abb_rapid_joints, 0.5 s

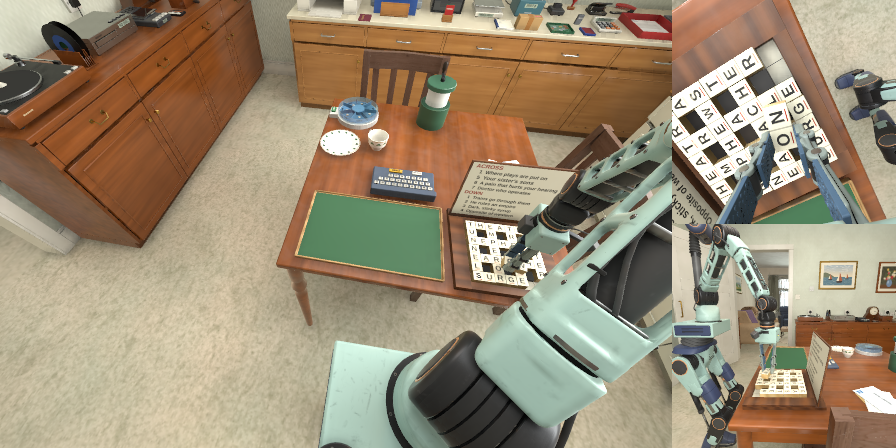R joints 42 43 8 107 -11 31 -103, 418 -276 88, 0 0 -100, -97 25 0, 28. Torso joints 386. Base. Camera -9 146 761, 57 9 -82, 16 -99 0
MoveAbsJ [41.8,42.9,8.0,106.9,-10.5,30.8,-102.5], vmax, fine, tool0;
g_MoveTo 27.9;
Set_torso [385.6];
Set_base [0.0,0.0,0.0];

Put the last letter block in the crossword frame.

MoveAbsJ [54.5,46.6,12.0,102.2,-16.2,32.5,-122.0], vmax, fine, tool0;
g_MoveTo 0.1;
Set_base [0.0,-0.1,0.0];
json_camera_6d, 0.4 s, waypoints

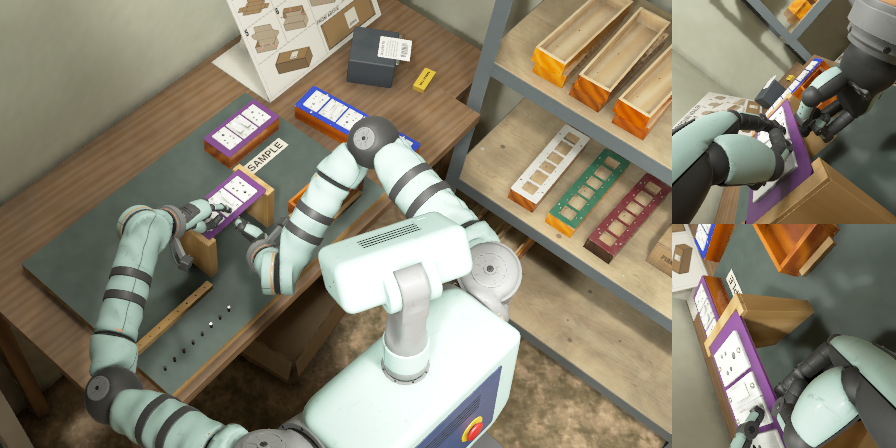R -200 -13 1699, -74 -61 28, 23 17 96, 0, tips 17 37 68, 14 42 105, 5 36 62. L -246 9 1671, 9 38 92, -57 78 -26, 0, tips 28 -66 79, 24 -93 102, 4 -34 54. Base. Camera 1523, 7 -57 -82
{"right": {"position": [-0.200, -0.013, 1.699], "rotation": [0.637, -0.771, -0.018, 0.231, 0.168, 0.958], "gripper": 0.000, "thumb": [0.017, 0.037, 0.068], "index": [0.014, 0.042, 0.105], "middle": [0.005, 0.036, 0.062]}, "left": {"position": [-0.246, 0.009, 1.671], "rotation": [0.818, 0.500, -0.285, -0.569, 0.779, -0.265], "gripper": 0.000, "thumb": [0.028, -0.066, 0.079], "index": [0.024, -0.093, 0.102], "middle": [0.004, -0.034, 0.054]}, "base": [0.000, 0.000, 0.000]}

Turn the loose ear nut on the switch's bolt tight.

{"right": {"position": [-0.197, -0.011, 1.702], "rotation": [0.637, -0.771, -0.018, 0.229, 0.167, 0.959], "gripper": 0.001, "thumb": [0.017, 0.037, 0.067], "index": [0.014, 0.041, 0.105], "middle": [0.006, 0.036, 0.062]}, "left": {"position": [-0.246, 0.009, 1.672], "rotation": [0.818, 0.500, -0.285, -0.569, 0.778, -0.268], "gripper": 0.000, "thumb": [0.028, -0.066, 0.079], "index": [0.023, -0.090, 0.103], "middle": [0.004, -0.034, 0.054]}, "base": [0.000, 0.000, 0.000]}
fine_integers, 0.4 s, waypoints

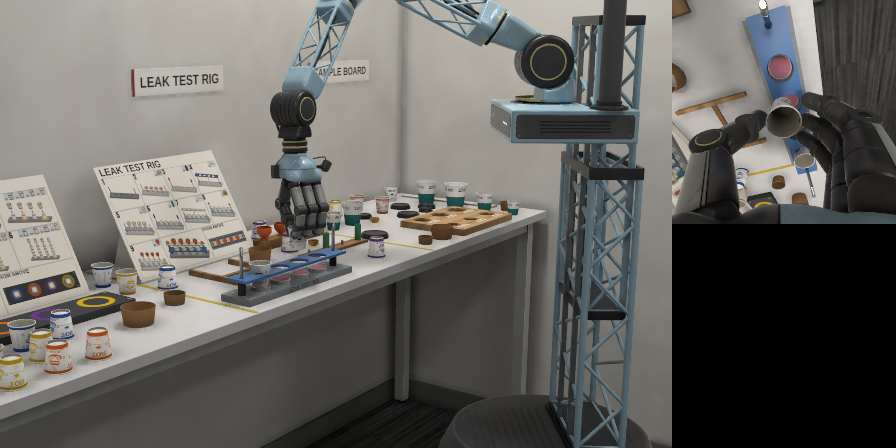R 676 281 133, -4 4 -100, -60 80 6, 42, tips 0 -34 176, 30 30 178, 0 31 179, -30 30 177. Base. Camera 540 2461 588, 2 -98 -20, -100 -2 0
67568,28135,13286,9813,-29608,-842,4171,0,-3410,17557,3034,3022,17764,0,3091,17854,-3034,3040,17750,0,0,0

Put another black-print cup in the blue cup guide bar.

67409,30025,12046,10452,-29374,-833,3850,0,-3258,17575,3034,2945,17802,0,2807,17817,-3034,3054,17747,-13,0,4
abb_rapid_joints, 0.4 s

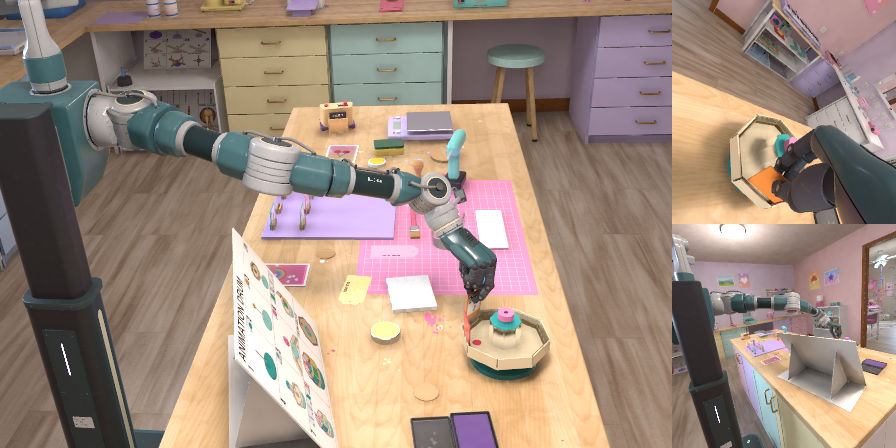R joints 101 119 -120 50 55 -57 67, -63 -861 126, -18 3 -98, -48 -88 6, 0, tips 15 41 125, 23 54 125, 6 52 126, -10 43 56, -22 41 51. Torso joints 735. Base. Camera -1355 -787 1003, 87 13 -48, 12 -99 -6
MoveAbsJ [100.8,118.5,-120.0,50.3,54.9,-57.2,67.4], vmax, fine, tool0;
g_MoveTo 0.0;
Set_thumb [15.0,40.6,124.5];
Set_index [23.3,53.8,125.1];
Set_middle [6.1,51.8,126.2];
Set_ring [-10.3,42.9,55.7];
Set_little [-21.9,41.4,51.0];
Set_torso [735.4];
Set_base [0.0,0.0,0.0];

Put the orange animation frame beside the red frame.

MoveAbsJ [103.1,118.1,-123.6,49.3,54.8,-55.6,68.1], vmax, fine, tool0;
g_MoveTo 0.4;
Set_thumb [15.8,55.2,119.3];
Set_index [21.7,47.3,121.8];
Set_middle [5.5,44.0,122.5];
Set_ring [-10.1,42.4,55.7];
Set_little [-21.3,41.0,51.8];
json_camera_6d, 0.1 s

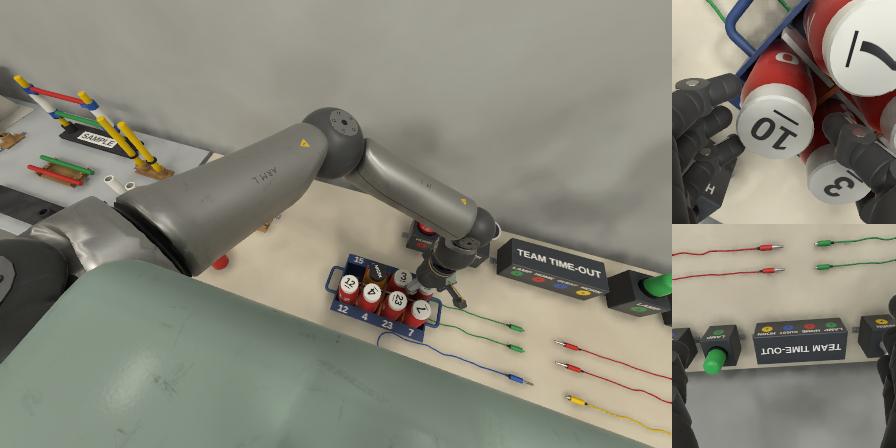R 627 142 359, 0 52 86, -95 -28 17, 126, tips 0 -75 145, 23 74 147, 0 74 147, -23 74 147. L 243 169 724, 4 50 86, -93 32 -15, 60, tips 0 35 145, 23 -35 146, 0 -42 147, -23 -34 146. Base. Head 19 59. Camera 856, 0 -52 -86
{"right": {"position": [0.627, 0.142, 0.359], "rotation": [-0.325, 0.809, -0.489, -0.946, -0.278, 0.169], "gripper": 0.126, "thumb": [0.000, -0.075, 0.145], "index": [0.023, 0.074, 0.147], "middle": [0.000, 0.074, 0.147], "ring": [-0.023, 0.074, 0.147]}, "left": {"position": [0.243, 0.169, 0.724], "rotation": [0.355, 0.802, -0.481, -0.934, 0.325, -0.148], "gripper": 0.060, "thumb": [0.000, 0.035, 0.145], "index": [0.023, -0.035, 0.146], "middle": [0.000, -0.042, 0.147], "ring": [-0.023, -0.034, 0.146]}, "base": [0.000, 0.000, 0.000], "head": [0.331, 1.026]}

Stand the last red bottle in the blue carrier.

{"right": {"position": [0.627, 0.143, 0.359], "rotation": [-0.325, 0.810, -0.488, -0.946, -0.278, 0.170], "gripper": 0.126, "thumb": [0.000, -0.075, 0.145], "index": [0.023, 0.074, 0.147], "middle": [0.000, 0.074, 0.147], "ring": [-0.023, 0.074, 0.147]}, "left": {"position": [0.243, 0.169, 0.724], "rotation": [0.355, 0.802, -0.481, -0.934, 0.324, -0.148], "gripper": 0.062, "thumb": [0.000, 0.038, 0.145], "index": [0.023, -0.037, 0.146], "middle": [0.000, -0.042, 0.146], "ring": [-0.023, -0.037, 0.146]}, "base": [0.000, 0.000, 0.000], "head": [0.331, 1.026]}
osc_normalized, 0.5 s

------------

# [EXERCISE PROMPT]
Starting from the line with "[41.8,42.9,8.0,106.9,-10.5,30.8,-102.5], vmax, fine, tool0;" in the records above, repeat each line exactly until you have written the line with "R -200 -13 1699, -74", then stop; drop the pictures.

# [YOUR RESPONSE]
MoveAbsJ [41.8,42.9,8.0,106.9,-10.5,30.8,-102.5], vmax, fine, tool0;
g_MoveTo 27.9;
Set_torso [385.6];
Set_base [0.0,0.0,0.0];

Put the last letter block in the crossword frame.

MoveAbsJ [54.5,46.6,12.0,102.2,-16.2,32.5,-122.0], vmax, fine, tool0;
g_MoveTo 0.1;
Set_base [0.0,-0.1,0.0];
json_camera_6d, 0.4 s, waypoints

R -200 -13 1699, -74 -61 28, 23 17 96, 0, tips 17 37 68, 14 42 105, 5 36 62. L -246 9 1671, 9 38 92, -57 78 -26, 0, tips 28 -66 79, 24 -93 102, 4 -34 54. Base. Camera 1523, 7 -57 -82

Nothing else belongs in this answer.